New Island
[From the 'Ultimate Antartica logbook by Jo van Os] At 0530 a wake-up call summoned us for breakfast at 0600 followed by an early landing on New Island in the West Falkland Islands. The day started out foggy and dull but brightened into a blue-sky day with swiftly moving clouds. Our landing was on a small sandy beach. We then walked up a steep slope to a track that led us past Magellanic penguins and their burrows, grazing upland geese, and several small birds feeding on the ground. Dark-faced ground tyrants posed briefly on old fence posts, Falkland thrushes bustled in the grasses and ferns. Turkey vultures and striated caracaras flew over our heads, inspecting our presence for any potential food our walking might stir up.
The black-browed albatross colony could be first smelled and then heard long before the many hundreds of birds were seen. The albatrosses were preening and incubating their one white egg. Intermixed were rockhopper penguins warming their two eggs and a smattering of imperial shags—all variously exhibiting the behavior of birds at the beginning of their breeding season. No chicks had hatched, but there was plenty of bonding behavior, and defense of nest territories from neighbors and aerial predators like caracaras, skuas and gulls. Some were still actively mating, while others turned eggs as shags with beaks full of nest material flew into the colony. The nesting cliffs, hundreds of feet above the sea, are both steep and impressive angular shelves with birds nesting on the top levels. Rockhoppers climb these cliffs on a daily basis—they surf in on the swells and then climb to the safety of the upper levels in amongst the other seabirds. Up the hill from this noisy, smelly mix of birds there was a busy gentoo penguin colony, again with birds on eggs, their attendant predators, and each pile of stone nest site defended just outside pecking distance from the neighbors.

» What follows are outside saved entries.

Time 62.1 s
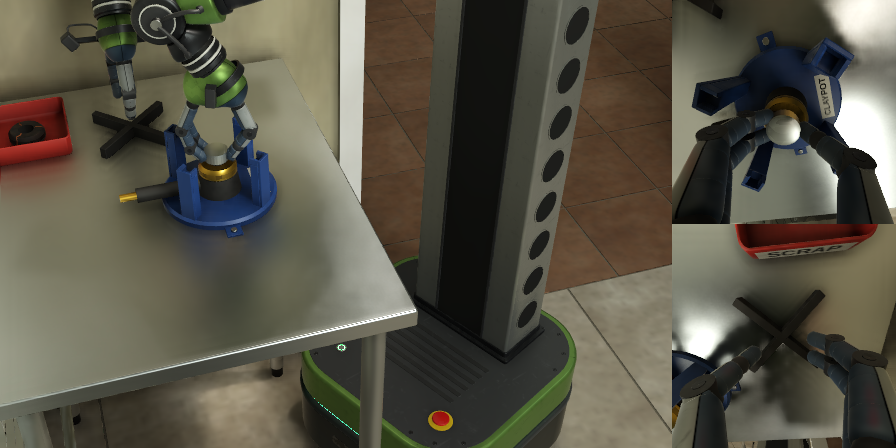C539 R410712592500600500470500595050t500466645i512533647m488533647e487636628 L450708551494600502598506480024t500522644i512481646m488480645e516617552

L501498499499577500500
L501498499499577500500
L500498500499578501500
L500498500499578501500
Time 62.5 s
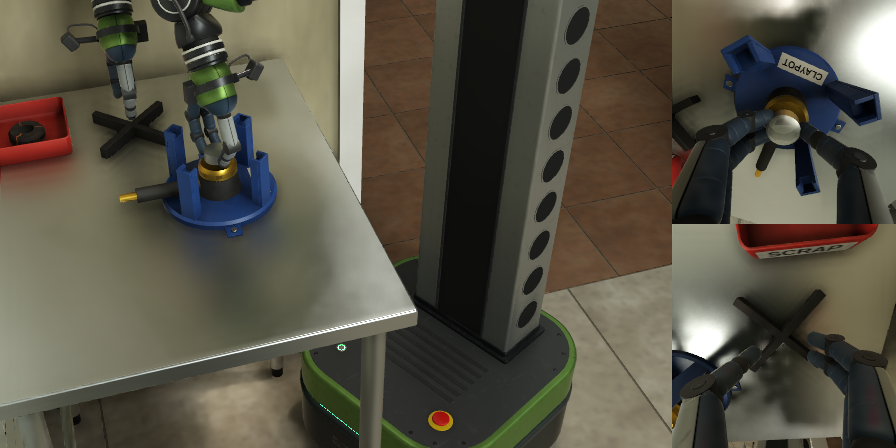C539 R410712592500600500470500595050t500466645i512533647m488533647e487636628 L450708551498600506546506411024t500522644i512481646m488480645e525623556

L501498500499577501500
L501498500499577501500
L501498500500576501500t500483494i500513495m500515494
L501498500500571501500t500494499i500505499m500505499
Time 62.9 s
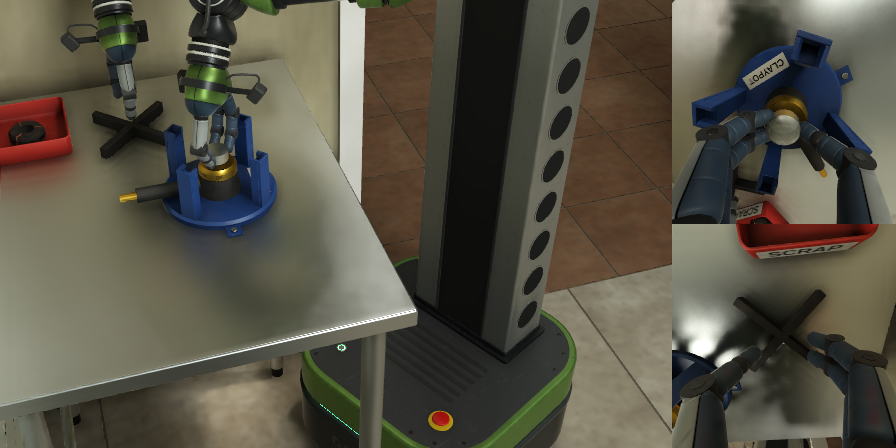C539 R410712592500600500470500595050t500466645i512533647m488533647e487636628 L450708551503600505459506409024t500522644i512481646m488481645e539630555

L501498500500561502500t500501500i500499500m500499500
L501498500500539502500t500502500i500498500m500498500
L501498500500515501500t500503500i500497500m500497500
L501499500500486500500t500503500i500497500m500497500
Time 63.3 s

We returned to the beach where Monika, fortunately, had been busy repositioning some of our bags as the tide rose. Last Zodiac was at 1200 and during lunch we sailed for three hours through the “Woolly Gut” between West Point Island and West Falkland to Carcass Island.
Carcass Island
After leaving New Island, we sailed for three hours through the “Woolly Gut” between West Point Island and West Falkland to Carcass Island.

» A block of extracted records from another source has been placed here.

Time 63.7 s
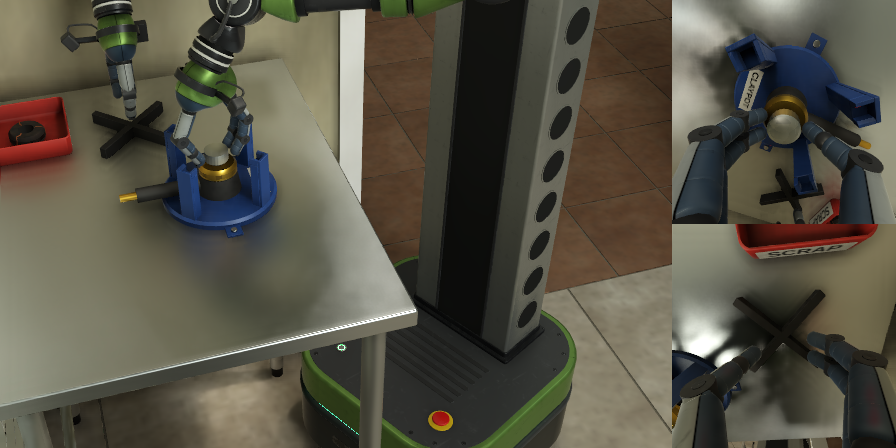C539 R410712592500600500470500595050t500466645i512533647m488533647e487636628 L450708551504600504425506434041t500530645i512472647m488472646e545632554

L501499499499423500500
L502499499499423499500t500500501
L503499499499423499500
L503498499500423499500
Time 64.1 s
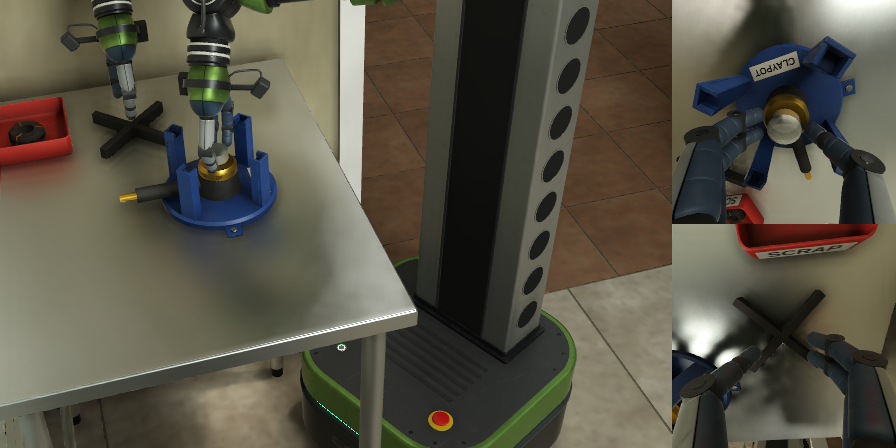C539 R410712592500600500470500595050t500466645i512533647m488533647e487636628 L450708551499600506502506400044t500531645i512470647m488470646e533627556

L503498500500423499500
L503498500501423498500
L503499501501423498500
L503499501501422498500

Carcass Island is named after a ship, HMS Carcass, which surveyed the island in 1766. Our landing was on a shallow sandy beach among rocky reefs with a large mix of birds to photograph. So much to see and shoot—so hard to choose what to look at next! Sitting still and waiting for wildlife to come to you was rewarded by tussock birds (blackish cinclodes) inspecting our boots, and the squadron of striated caracaras flying past and positioning themselves strategically for a quick grab at anything and everything interesting! Kelp geese, two types of oystercatchers, the rather beautiful Patagonian crested ducks, and the ubiquitous upland geese rewarded us with a multitude of memorable images.

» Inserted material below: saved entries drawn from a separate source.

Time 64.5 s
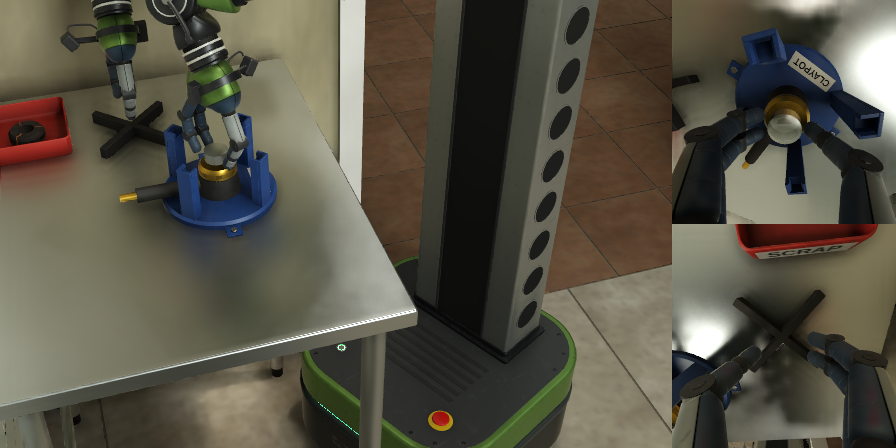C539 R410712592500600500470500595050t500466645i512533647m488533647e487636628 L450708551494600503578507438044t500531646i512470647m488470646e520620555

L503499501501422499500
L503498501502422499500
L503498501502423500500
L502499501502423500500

Many were tempted by the sumptuous array of cakes along with coffee and tea offered by our hosts, Rob and Lorraine McGill. We were invited inside their home to talk with them about the bucolic (and isolated) life they lead on this remote outpost.
Saunders Island
Our landing the next morning was on the Neck of Saunders Island, which lies only about 10 miles northeast of Carcass Island. It is one of the most northwestern islands of the Falkland Island archipelago. The island is owned by David Pole-Evans and his family who farm it with the local Corriedale-cross sheep, a Merino type famed for its good fleece and ability to cope with the poor grazing afforded by the Falkland grasses. The Neck is a narrow stretch of coast, technically a tombolo, composed of two opposing beaches of white sand joining the upland areas of Saunders Island. There is a small hut above the beach, fabricated out of a shipping container with extensions, which is popular for holiday “lets” (that’s rentals in Americanese). By the time the first Zodiacs were landing on the southwest beach of The Neck, the rain was making things quite unpleasant. most participants headed over the rise to the broad sandy beach where thundering waves could be heard in the distance. Needless to say, the few king penguins and the five brown woolly chicks proved a hit with some photographers. [Including me, as I failed to relaize we would be encountering hundreds of thousands of king penguins in days to come.] Everyone was getting soaked in the rain and started drifting back to the landing site. [The humidity caused my 7D camera to lock-up, despite it being sheltered from direct rain in a cover. Subsequent warming with a hair dryer and a few days in our warm cabin subsequently effected a complete cure]. Eventually the decision to abort the landing was made and we returned to the ship for lunch. With little evidence of a change in the conditions, the ship hauled anchor and we headed westward in a wide arc to avoid reefs and then eastward bound for South Georgia.